辛茯能想到的最恐怖的事,也及不上此刻半分,一條蛇在身后幽怨而憤恨地斥責自己……
她猶豫了很久才轉過身,還好他仍是之前人的模樣,除了一頭烏發又變成了青藍色。若是變成盤踞在身后的一堆,她并不能保證自己會不會當場尖叫暈厥過去。
“他們都安全離開了,我親眼看到的。”她試圖解釋,然而忽然就沒有了底氣,畢竟這里的一切,都實在匪夷所思。
“他們離開這里就安全了?那外面有什么你可知道?你可知你幫他們打磨的箭矢,是用來對付誰的?”那一頭青藍色的長發,透著幽幽的光澤,令人不寒而栗。
“鑿齒……”辛茯的冷汗就流下來了,之前救人心切,竟是沒有思慮周全。
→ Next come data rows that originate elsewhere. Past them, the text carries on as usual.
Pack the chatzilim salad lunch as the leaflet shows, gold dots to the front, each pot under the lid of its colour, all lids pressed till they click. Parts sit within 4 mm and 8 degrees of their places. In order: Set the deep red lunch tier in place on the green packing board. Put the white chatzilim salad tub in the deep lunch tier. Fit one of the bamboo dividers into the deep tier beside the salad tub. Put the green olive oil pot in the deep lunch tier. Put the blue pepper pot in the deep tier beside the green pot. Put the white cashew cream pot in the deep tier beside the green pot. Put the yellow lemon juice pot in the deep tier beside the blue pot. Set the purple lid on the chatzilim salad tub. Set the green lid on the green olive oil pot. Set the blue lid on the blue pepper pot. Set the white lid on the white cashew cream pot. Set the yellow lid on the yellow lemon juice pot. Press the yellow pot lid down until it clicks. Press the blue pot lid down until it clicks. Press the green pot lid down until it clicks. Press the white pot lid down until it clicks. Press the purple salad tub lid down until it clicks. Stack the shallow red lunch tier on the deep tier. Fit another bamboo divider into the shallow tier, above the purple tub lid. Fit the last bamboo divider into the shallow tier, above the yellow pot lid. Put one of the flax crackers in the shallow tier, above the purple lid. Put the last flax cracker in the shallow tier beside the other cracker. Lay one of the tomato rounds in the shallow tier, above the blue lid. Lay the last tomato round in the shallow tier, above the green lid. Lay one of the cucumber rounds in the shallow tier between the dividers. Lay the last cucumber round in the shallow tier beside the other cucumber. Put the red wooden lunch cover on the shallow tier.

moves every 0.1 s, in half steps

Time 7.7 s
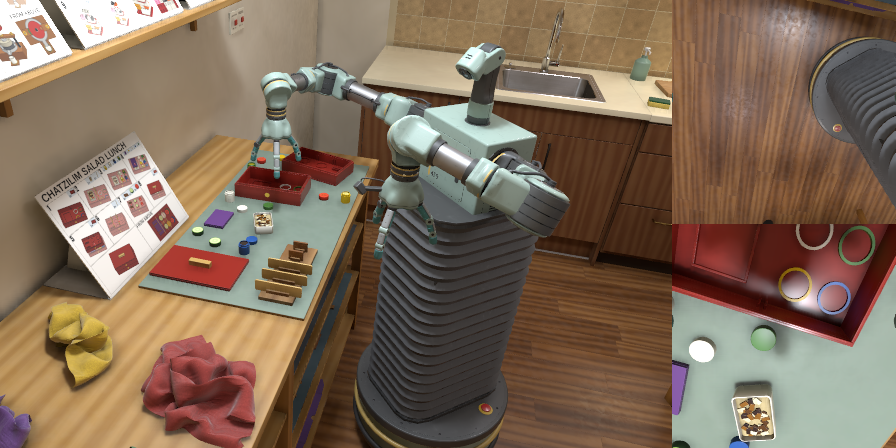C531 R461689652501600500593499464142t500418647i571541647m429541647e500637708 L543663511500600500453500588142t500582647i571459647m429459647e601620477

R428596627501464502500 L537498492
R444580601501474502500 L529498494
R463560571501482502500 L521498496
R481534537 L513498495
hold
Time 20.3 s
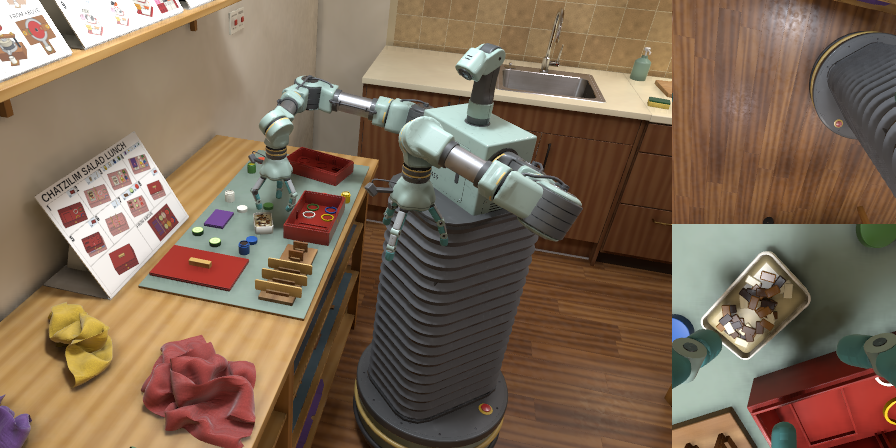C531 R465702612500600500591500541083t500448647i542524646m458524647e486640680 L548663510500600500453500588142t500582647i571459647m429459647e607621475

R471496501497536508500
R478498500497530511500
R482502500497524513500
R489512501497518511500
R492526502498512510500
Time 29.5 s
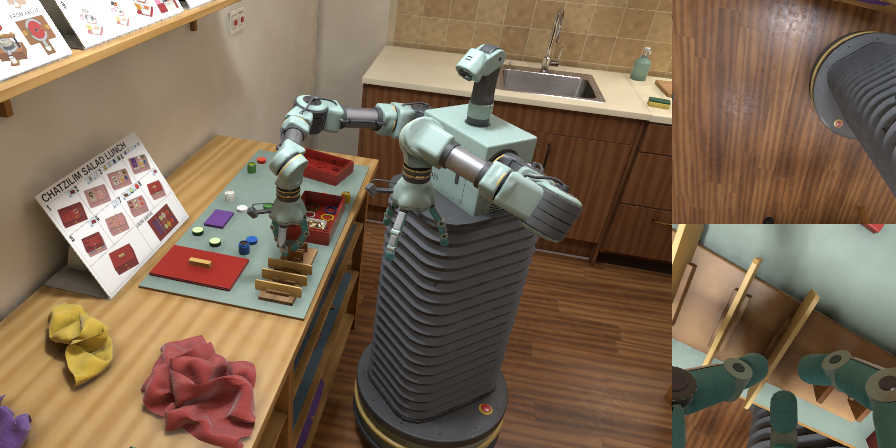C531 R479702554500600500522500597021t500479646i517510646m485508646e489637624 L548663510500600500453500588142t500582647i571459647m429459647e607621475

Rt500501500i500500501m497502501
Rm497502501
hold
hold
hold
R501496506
難道自己竟是錯把他們生生送入了更可怕的境地之中……
“我怎么才能出去?你一定有辦法的對不對?”她全然忘記了面前這一位的真正面目,死死揪著他的衣袖。
“以修大神的氣度和神力,屈居于此必然是不得已。區區閶闔之境,如何困得住你?你一定可以帶我出去的。”辛茯用萬分確定和景仰的目光看著他,不容他錯過自己的每一絲崇拜仰仗之意。
修溟的手臂僵了僵,畢竟煌煌千載歲月以來,還是第一次有女子敢觸碰他。當然,以前和她掐架時的接觸不算在內。
他其實心中被吹捧得十分受用,手臂被托得亦十分穩當,不過還是以其中必然有詐的眼光將她看了幾回,“困住?也就你家虞幕,想盡辦法才能勉強將我留住一會兒,這般蠻荒之眾與那螻蟻有何不同?”
“我家虞幕?”辛茯耳邊刮到這一句,有些困惑,“虞幕是我親戚?”
修溟將她的手甩開,面露懊惱之色,“我什么都沒說,也沒時間與你胡扯,你走還是不走?”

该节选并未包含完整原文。